= Hanging of Patrick O'Connor =

Execution carried out after the first murder trial in Iowa

The hanging of Patrick O'Connor happened on June 20, 1834, in Dubuque, Michigan Territory, to a man convicted in Iowa's first murder trial. He was an immigrant from Ireland to the United States. The hanging occurred after his attempted lynching on May 19, 1834. The case and others like it showed a need for formal laws in the territory.

==Murder of George O'Keaf==
O'Connor was born in Ireland in 1797 and immigrated to Galena, Illinois, in 1826. Two years later, he broke his leg, requiring amputation. This helped make him a quarrelsome trouble maker. He shot a merchant, who survived. Some men considered lynching him, then decided otherwise when he promised them he would leave Galena.

After leaving Galena, O'Connor traveled to Dubuque, Michigan Territory, to work in the lead mines. In 1833, he met fellow Irishman George O'Keaf. They built a cabin two miles south of Dubuque. On May 19, 1834, O'Keaf traveled to Dubuque to gather supplies and returned with one of his friends near 2 pm. After O'Connor refused to unlock the door, O'Keaf broke it down with his shoulder. O'Connor was sitting in a bench on the opposite side and fatally shot him once with a musket. O'Keaf's friend reported this to the nearest cabin.
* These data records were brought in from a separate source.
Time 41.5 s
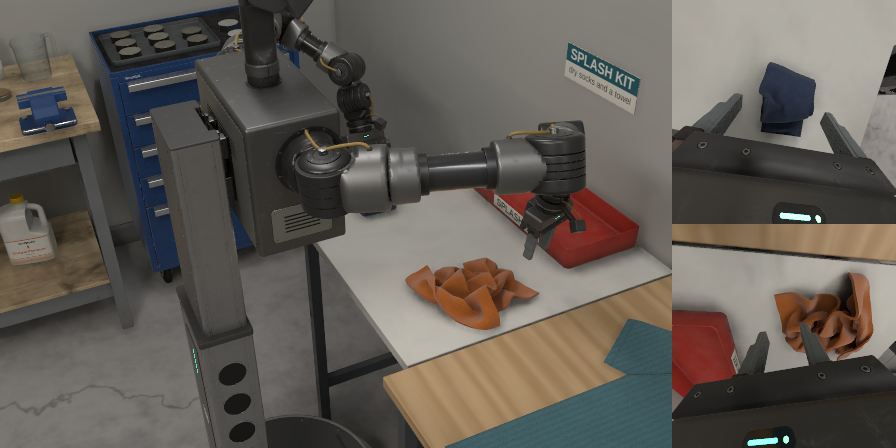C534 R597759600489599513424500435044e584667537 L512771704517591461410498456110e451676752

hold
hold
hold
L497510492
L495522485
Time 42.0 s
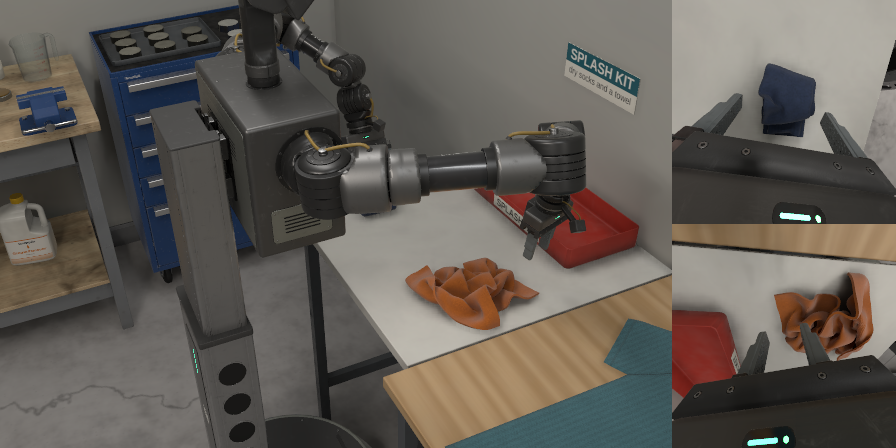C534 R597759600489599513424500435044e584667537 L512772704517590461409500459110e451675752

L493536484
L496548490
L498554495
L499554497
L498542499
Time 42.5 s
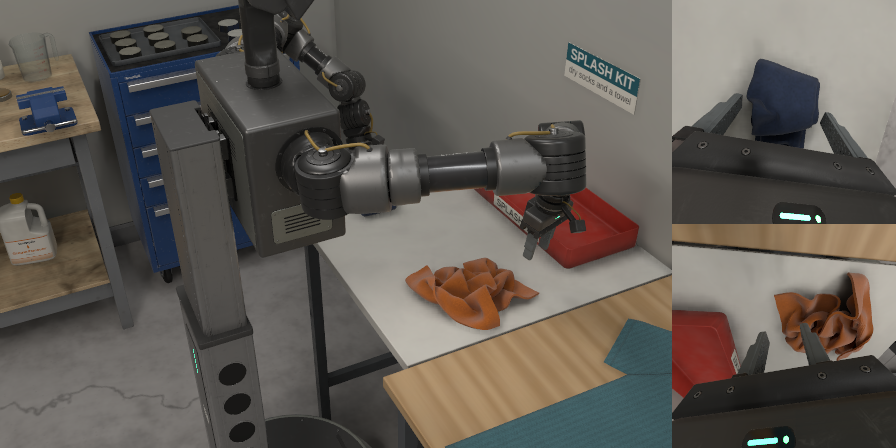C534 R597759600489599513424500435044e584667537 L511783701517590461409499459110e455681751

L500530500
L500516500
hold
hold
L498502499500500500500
When multiple miners asked O'Connor why he did it, he responded: "That is my business". He ordered them to bury the body. Some considered hanging O'Connor, and others wanted a trial. He was thus taken to Dubuque.

==Trial==
The trial was held on May 20, 1834, making it the first murder trial in Iowa. O'Connor was given the right to select the jury and it took place outside, under an elm tree. The jury, seated on a log, listened to the testimonies of witnesses. After the arguments from the defense and prosecution, the jury found O'Connor was guilty of first degree murder. He was sentenced to be hanged on June 20, 1834.

During the month after the trial, O'Connor asked for a pardon or commutation of his sentence. The governor of Missouri said he did not have the power to grant a pardon and President Andrew Jackson said that "Congress had not extended the laws of the United States to that part of the country". At 1 pm on June 20, 1834, he was hanged.

==Aftermath==
Because of this incident and others like it, Congress provided laws for the Iowa territory. On June 28, 1834, President Jackson approved an act which extended the "boundaries of Michigan to the Missouri and White Earth rivers and embracing all the territory between the northern boundary of Missouri and the Forty-Ninth Parallel". This ensured the beneficiaries of the Black Hawk Purchase would have the authority and protection of the United States.